Tuesday, July 22, 2014


Patrick Friesen has written an article for The EMMC Recorder called "the ordination of a servant" (page 11). In this short article Patrick tells about some his struggles regarding ordination and how he has overcome them. I have serious problems with ordination. So I read this article with some interest. 

Here some of the struggles that Patrick sees: 
Anabaptists have a strong view of the priesthood of all believers. He asks, "how can a church group who believes so strongly that everyone is a minister, single out one person to serve in that role? And if ordination is about the recognition of particular giftedness, why not have an ordination for other roles within the body of Christ?"
Another issue is that ordination is often "seen as placing the pastor on a pedestal". 
Further Patrick notes that historically ordination was "the process which appointed individuals, predominately male [always for EMMC], giving them the right and responsibility for leading the ordinances [communion, baptism, marriage and funerals]." Now Patrick says that within the church "virtually anyone" can lead these things. 

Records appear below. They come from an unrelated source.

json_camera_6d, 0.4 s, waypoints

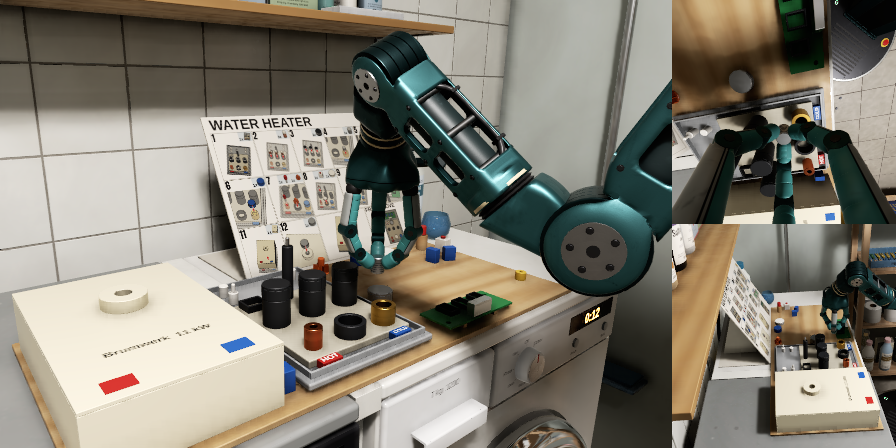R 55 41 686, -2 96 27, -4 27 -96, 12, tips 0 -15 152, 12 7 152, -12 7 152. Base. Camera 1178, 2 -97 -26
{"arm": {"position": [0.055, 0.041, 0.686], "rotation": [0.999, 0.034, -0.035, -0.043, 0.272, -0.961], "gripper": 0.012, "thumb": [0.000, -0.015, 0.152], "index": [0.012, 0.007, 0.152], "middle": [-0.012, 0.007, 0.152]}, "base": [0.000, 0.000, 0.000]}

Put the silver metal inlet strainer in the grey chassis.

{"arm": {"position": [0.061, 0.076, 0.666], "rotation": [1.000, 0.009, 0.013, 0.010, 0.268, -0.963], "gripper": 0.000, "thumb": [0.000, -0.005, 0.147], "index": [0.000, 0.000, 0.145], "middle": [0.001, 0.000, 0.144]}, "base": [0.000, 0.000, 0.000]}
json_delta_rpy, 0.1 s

Patrick's solution to all of this? How did he overcome all of these objections? He redefines ordination:
ordination is best understood not as raising someone up to a "higher" role within the church, but rather it is a process of identifying, examining and commissioning a servant.

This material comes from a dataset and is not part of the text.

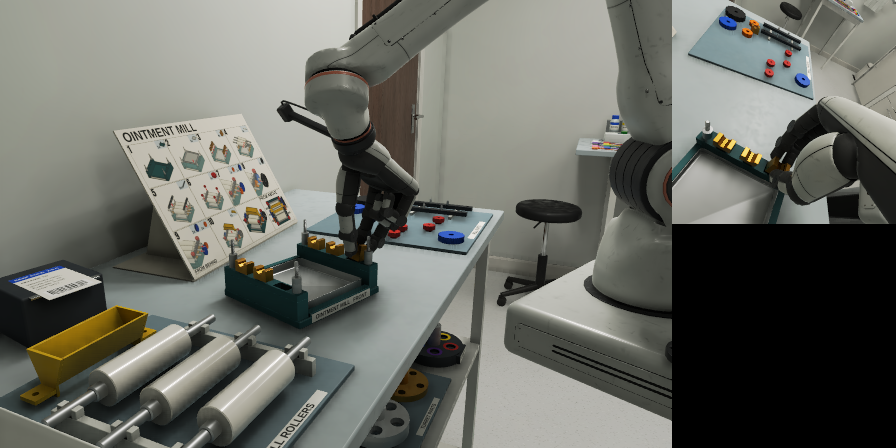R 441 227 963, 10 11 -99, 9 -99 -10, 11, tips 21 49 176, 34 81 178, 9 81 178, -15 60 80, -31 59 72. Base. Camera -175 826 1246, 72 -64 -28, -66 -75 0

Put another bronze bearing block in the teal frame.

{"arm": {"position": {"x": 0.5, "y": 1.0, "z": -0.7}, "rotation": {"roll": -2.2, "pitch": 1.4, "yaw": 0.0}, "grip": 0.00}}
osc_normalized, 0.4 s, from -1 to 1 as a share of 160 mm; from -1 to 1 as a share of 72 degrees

2 issues I have with this.
1) Patrick fails to address most of the problems that he raised. The only one that this actually addresses is that ordination places a pastor on a pedestal. In fact defining ordination as a call to serve simply makes the others issues more obvious. Everyone is called to serve. Why would we single out one person [male] as the servant?
2) Redefining words requires intentionality and time. One of the real issues with ordination is not what do the pastors and college professors believe but what does the average church goer believe. Redefining ordination will be a lot of work (something that will not just happen). This is especially true since many denominations will not have the same view of ordination as EMMC. Let me provide an example of how difficult this is. In 2007 EMMC worked through ordination. At the annual convention it was agreed that ordination was no longer viewed as a lifetime call on a person. Once a person would no longer be a pastor it is be likely that their ordination would be dropped. This was 7 years ago. Patrick writes that ordination "is a ceremony of identifying a lifetime demotion into servant-hood". Lifetime? But for 7 years we have been working at defining ordination as not lifetime. Guess this has not worked that well. (Now I should note that I am not sure what conference Patrick is actually in. However Patrick teaches at an EMMC bible school, this article is written for the EMMC, and the event that stimulates this article is the ordination of an EMMC pastor).